Somewhere over the rainbow, way up high. There's a land that I heard of once in a lullaby.
Somewhere over the rainbow, Skies are blue. And the dreams that you dare to dream Really do come true.
Someday, I'll wish upon a star and wake up where the clouds are far behind me.
Where troubles melt like lemon drops away above the chimney top's. That's where you'll find me.
Some where over the rainbow, blue birds fly
If birds fly over the rainbow...........
Why then, Oh Why Can't I???????
I miss you Peggy and I'll continue to call daily and help you get over your Rainbow. Your voice was sad this morning..It was as if you know that you are leaving. I miss you more than You Know or Can Remember. I hope that you find your rainbow and a way to get over it. I only wish that there was more that I could do. I felt totally helpless this morning. I wanted to make You laugh...instead...I could only cry as you said Goodbye. You leave a little more each day and that hurts my heart because you are young and have so much left to do in this world..
I'll always think of you when I see a rainbow because your heart and eyes once shined with all it's beautiful colors.
Alzheimer's has taken that away from you but I will remember your shine and I will keep it in my heart.
Mary Louise
4 comments:
ML, I love this. Rainbows are special. When Beth was little I told her whenever she saw a rainbow it was God saying "Beth, I love you". When mother was in the hospital and we were in Hawaii, I looked up at the sky and saw a rainbow.
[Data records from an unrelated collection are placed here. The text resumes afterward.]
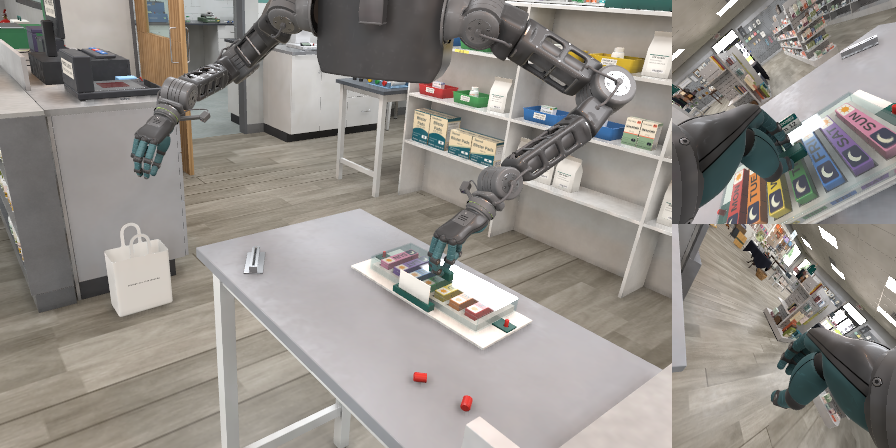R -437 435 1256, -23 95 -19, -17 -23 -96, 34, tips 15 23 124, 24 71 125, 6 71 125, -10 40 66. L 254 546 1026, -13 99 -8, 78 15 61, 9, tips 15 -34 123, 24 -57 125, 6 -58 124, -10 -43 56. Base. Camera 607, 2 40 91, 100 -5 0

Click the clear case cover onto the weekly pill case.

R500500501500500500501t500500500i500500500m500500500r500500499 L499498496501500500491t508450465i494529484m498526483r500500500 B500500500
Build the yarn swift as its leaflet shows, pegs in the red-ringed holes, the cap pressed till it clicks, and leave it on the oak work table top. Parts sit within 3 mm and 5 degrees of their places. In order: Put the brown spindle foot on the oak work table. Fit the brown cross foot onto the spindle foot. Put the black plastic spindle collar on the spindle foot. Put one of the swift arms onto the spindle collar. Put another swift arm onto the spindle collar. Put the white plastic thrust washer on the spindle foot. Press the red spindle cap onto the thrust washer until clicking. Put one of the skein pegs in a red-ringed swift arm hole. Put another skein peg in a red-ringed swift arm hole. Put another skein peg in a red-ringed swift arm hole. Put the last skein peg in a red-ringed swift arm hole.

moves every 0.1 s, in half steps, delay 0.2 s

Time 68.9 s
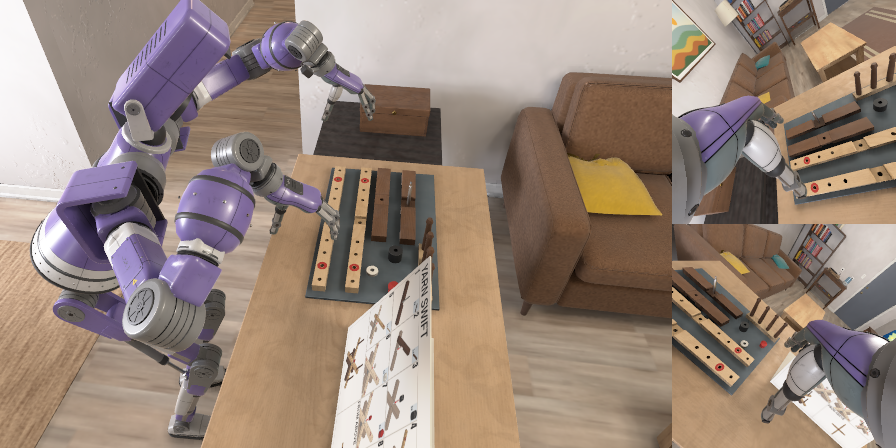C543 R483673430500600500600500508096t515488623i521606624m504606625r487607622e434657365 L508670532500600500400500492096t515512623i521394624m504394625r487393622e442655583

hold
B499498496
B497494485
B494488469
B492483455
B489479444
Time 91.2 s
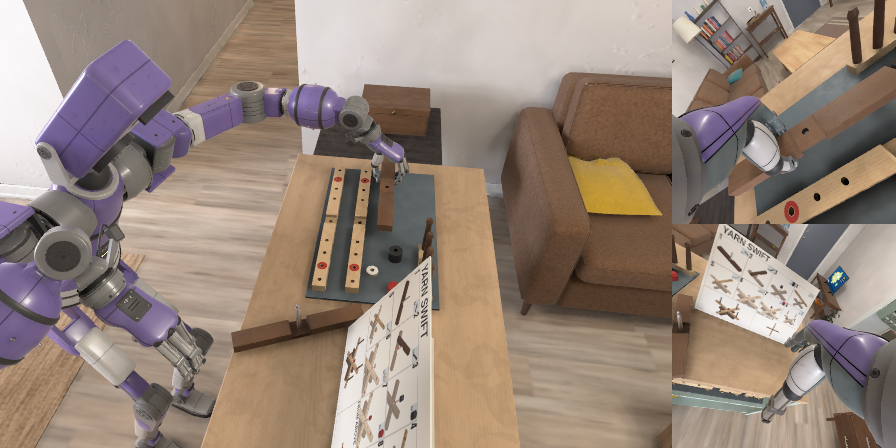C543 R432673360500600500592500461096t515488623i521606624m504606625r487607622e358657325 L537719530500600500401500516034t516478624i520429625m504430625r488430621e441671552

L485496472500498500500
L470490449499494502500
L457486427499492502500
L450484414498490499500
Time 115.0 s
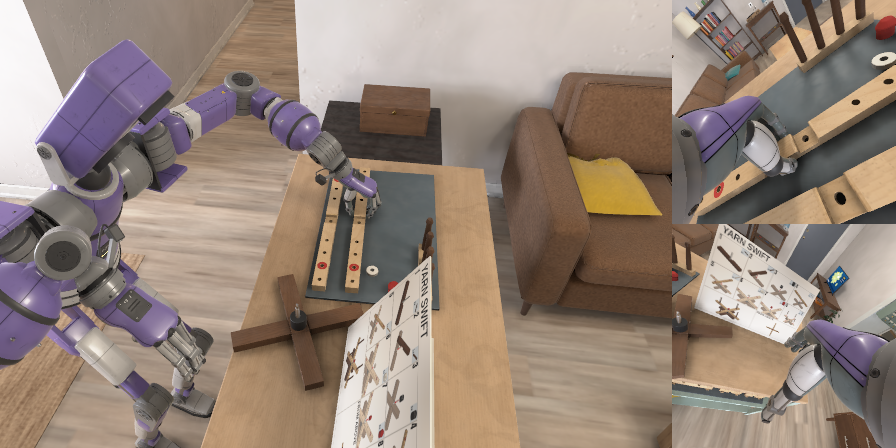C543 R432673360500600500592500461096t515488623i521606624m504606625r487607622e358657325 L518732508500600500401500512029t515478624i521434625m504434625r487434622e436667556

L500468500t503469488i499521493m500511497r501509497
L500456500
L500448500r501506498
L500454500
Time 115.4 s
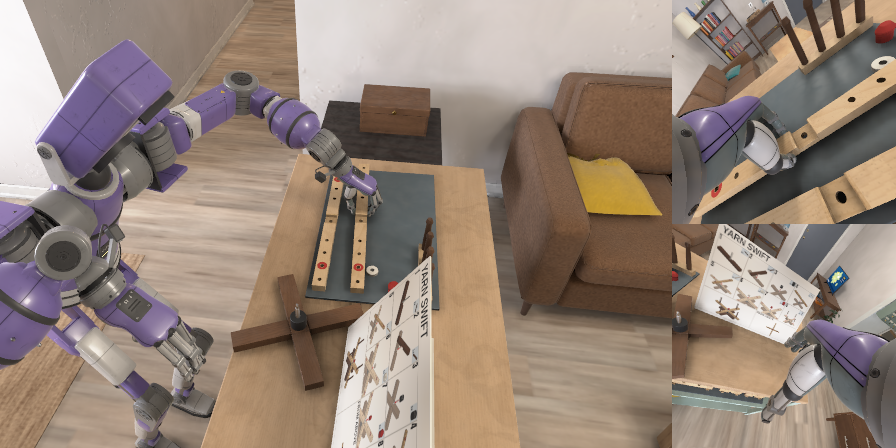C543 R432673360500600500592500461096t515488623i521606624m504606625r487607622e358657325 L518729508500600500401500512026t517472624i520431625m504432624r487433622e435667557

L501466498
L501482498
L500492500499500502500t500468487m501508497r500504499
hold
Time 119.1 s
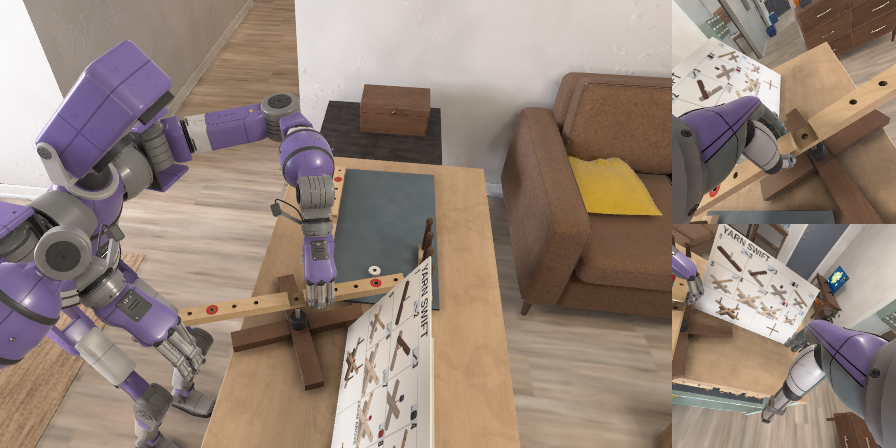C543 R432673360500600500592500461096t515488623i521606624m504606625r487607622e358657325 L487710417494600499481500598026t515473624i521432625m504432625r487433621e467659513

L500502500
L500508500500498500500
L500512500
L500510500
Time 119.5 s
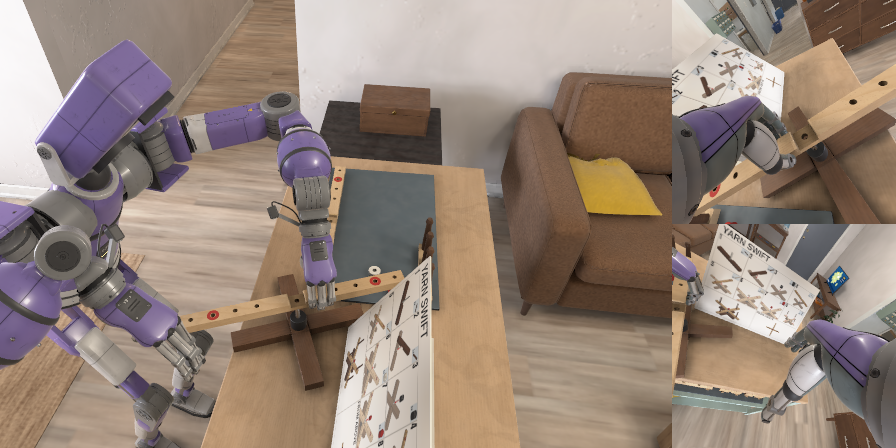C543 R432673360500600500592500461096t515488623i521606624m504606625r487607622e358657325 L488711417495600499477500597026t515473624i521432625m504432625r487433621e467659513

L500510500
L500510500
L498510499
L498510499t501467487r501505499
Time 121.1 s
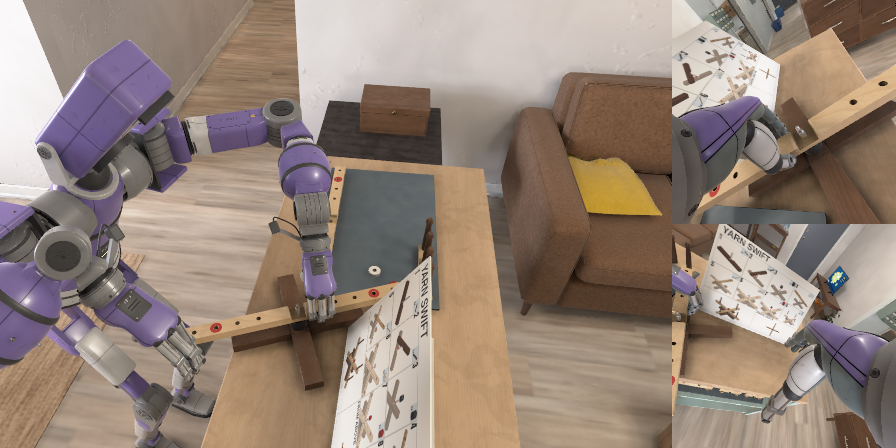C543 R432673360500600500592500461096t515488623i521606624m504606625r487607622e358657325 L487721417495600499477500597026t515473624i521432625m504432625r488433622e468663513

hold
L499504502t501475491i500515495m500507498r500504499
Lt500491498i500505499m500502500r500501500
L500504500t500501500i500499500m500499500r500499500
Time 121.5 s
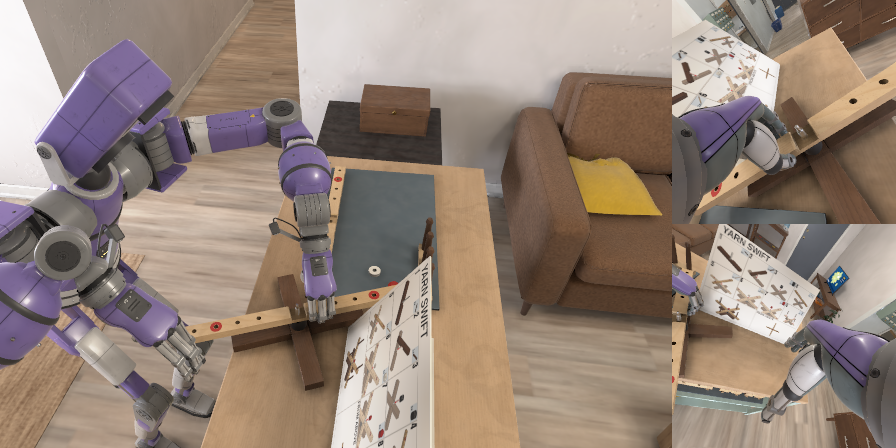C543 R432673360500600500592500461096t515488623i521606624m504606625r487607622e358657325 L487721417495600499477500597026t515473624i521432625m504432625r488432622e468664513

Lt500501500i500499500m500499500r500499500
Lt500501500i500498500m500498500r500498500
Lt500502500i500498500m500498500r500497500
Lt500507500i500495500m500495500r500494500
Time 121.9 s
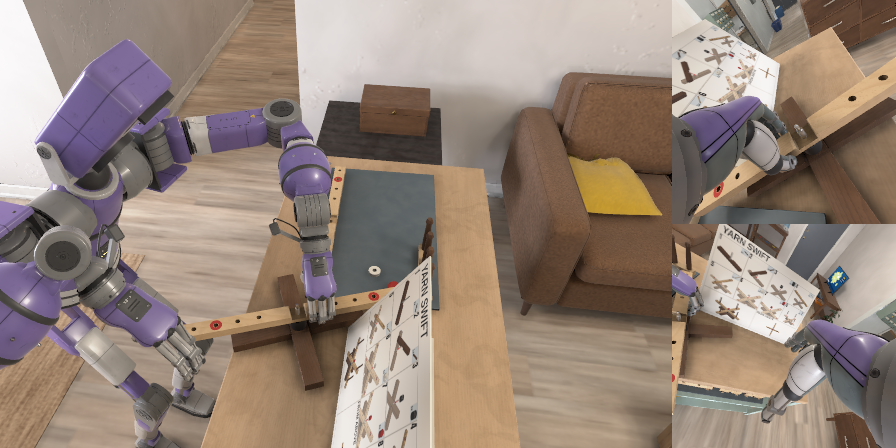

I knew then that mother would not make it so the rainbow was God saying "Barbara, I love you." Together, I knew I would be okay. caragrike
Mary Louise,
My father died of the effects of AD almost 8 years ago; the way you express your love for Peggy brings back what I felt as he slipped away. Your journal is a wonderful tribute to all those who are advocates for their AD-afflicted loved ones. I just stumbled on your site, but it has been a blessing in my day--thank you.
Barb
Pittsburgh, PA
Your journal and your love are so touching. My father is no longer responsive to anything other than food and pain, and your journal helps me remember our good times and the moments of joy we would have when he emerged from his dementia for a few minutes.
The picture of you that is included in this entry is just wonderful. It is going to stick with me--hopefully turn into a poem. I am so grateful for the beautiful metaphors you use to describe your view of the rainbow that is Alzheimer's-- light refracted, remember: light seen through the prism of memory's tears.